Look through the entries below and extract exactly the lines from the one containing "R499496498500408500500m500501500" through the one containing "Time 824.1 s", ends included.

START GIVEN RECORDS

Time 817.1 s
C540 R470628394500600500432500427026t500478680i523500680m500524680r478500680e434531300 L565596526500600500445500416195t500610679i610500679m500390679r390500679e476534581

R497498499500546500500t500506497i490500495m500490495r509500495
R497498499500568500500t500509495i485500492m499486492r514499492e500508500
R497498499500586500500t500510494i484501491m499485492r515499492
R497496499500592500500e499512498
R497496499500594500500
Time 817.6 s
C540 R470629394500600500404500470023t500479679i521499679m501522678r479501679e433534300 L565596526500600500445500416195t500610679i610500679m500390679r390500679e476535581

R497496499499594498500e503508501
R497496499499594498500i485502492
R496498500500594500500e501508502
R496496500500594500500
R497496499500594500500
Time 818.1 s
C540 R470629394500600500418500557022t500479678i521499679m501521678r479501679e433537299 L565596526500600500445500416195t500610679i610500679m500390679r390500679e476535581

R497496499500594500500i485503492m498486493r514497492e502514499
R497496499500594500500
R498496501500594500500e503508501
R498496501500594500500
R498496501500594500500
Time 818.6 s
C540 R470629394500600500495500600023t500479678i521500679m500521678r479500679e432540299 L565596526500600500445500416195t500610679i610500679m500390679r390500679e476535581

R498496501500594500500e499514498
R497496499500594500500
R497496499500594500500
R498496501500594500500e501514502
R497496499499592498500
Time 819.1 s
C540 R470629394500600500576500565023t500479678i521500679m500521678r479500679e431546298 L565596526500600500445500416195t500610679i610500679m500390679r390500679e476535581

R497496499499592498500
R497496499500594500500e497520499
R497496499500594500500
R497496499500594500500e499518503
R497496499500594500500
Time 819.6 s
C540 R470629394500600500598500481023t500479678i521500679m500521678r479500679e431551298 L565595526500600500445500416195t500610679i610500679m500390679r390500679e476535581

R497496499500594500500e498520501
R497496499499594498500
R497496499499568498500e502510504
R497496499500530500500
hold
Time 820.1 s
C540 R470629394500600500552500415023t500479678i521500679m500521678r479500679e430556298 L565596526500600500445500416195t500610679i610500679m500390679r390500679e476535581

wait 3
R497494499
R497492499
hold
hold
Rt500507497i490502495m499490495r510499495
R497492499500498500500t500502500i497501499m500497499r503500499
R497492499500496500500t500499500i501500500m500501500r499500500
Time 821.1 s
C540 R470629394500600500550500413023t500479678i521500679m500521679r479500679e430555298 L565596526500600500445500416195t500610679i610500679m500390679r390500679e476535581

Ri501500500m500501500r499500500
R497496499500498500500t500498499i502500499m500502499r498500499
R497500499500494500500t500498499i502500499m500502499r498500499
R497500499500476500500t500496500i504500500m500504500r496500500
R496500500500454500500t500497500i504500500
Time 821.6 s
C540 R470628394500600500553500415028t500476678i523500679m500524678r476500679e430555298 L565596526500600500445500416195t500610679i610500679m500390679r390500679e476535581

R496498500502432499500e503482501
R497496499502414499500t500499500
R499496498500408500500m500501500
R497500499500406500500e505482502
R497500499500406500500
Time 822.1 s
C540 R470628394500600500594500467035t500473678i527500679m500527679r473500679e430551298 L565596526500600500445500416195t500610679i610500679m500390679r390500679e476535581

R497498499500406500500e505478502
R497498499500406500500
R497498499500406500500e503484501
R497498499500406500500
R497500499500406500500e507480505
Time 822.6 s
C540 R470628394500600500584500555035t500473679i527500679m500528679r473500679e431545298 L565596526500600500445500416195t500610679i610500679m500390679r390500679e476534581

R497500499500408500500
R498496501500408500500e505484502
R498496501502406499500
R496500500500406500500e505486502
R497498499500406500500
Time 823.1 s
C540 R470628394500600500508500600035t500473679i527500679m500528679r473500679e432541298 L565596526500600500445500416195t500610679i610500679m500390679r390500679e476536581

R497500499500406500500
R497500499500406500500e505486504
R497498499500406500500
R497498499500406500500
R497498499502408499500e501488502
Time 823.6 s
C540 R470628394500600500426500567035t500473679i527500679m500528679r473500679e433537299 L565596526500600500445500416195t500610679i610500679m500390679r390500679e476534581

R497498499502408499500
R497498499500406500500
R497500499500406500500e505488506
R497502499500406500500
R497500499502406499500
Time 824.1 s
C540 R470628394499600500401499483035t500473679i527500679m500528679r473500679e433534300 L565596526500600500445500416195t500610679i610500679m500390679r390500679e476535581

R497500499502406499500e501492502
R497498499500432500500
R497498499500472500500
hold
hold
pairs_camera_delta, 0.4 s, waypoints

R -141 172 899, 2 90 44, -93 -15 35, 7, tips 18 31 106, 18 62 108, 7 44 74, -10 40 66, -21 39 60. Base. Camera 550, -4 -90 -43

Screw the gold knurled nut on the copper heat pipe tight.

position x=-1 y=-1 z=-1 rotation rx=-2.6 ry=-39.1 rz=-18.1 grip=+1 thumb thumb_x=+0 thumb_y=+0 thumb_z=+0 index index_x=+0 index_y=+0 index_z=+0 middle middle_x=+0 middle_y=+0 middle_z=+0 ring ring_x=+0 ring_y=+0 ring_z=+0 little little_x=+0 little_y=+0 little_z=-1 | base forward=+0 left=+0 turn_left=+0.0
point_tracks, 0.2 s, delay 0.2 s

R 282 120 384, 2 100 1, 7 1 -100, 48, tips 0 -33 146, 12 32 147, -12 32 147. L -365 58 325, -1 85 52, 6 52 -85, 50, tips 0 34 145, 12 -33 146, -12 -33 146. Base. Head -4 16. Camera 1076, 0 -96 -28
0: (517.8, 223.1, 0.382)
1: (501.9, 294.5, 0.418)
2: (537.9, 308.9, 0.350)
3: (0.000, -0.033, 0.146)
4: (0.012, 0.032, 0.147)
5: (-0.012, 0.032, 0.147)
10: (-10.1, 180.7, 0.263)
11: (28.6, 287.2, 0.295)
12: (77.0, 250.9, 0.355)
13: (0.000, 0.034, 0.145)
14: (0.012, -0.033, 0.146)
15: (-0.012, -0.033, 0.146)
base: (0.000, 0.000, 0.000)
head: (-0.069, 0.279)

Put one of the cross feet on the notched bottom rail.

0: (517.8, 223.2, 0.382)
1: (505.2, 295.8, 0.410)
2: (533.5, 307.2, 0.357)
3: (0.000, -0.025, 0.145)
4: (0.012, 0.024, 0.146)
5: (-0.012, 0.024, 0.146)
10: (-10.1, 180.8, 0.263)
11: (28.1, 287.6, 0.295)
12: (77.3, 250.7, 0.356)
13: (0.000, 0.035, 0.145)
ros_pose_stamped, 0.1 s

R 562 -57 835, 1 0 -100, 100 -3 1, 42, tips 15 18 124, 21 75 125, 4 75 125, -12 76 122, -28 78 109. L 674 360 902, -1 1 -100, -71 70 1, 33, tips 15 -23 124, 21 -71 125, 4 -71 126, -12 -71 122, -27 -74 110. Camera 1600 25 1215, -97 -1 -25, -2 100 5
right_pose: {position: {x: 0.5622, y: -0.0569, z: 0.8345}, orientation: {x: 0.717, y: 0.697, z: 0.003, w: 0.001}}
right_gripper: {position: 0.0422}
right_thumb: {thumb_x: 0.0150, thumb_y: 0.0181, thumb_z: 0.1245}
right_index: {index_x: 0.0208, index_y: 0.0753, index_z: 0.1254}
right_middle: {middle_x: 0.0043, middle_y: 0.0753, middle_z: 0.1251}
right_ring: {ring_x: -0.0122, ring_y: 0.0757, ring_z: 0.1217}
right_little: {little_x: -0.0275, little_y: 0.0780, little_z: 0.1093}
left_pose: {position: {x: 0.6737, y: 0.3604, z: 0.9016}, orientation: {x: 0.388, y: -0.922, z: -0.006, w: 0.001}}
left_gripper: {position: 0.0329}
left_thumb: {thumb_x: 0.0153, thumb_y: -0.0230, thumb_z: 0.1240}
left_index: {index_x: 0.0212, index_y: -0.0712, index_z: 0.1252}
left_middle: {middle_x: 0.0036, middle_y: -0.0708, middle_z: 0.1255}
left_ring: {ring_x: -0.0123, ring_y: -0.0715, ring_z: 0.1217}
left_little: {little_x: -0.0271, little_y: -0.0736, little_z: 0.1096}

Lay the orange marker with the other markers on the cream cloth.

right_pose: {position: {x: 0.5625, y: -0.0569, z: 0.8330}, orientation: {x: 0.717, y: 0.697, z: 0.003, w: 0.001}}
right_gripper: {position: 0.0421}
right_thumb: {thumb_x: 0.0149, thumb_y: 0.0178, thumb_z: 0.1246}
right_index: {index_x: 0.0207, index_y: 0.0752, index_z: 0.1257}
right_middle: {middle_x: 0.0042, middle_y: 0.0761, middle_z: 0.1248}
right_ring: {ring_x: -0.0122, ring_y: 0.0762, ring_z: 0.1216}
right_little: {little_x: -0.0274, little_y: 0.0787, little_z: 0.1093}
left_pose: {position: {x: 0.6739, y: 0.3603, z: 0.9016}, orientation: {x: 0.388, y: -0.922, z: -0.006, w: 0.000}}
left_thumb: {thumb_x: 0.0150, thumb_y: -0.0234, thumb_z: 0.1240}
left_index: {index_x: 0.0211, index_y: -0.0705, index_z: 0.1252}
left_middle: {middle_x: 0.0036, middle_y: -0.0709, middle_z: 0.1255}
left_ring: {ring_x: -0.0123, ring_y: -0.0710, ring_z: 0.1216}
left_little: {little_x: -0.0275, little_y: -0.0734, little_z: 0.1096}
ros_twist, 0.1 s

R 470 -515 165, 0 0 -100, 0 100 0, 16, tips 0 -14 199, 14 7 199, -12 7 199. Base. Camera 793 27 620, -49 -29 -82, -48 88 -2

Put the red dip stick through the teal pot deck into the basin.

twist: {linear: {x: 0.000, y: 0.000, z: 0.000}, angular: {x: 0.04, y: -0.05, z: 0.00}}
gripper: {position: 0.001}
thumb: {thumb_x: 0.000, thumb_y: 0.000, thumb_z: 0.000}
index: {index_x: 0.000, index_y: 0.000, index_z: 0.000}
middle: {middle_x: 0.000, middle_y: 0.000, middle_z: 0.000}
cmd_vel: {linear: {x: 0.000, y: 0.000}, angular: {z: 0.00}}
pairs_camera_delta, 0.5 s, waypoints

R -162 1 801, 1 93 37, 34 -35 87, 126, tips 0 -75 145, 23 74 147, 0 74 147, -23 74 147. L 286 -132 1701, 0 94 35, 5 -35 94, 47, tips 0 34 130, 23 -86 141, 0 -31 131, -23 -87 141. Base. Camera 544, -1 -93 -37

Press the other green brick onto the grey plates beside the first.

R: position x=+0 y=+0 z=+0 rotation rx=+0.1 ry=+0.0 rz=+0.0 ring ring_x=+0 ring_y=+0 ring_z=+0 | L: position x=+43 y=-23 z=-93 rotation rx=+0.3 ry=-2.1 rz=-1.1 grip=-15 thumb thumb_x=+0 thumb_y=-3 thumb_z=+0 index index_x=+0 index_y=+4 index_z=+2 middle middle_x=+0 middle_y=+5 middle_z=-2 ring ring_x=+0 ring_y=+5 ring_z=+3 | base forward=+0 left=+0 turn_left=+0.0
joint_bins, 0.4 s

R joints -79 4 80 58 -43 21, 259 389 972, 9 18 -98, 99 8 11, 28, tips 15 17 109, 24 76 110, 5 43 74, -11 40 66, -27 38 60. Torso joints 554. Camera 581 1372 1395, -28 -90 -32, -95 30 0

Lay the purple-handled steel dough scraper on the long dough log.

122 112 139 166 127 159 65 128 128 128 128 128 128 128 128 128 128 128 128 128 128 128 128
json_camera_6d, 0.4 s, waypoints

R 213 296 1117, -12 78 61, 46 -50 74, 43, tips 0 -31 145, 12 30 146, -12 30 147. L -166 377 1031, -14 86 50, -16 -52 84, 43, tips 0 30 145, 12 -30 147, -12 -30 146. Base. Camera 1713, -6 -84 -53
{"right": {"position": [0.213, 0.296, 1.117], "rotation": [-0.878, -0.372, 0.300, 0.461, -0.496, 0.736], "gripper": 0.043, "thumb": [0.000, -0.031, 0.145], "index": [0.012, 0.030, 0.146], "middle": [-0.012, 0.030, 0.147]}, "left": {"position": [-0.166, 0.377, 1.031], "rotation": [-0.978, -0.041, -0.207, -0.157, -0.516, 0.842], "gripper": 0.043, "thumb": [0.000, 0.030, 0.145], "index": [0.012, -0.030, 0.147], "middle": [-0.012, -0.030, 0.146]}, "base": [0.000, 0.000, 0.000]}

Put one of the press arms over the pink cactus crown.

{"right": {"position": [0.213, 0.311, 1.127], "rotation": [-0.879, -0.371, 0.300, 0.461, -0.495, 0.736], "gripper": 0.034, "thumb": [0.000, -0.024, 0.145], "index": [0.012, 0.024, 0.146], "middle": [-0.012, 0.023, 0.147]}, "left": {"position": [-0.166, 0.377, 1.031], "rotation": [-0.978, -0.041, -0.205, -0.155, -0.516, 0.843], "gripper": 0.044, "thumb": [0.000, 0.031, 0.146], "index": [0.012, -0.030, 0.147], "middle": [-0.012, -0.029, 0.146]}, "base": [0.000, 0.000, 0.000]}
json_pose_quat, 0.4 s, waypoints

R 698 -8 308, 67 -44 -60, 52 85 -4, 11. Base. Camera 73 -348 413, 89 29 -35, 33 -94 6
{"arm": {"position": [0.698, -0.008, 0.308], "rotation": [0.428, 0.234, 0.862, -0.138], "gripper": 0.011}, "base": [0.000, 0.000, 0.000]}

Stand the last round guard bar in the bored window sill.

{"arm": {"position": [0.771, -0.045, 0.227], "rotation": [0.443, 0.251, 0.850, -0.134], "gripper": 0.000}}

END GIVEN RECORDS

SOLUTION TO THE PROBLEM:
R499496498500408500500m500501500
R497500499500406500500e505482502
R497500499500406500500
Time 822.1 s
C540 R470628394500600500594500467035t500473678i527500679m500527679r473500679e430551298 L565596526500600500445500416195t500610679i610500679m500390679r390500679e476535581

R497498499500406500500e505478502
R497498499500406500500
R497498499500406500500e503484501
R497498499500406500500
R497500499500406500500e507480505
Time 822.6 s
C540 R470628394500600500584500555035t500473679i527500679m500528679r473500679e431545298 L565596526500600500445500416195t500610679i610500679m500390679r390500679e476534581

R497500499500408500500
R498496501500408500500e505484502
R498496501502406499500
R496500500500406500500e505486502
R497498499500406500500
Time 823.1 s
C540 R470628394500600500508500600035t500473679i527500679m500528679r473500679e432541298 L565596526500600500445500416195t500610679i610500679m500390679r390500679e476536581

R497500499500406500500
R497500499500406500500e505486504
R497498499500406500500
R497498499500406500500
R497498499502408499500e501488502
Time 823.6 s
C540 R470628394500600500426500567035t500473679i527500679m500528679r473500679e433537299 L565596526500600500445500416195t500610679i610500679m500390679r390500679e476534581

R497498499502408499500
R497498499500406500500
R497500499500406500500e505488506
R497502499500406500500
R497500499502406499500
Time 824.1 s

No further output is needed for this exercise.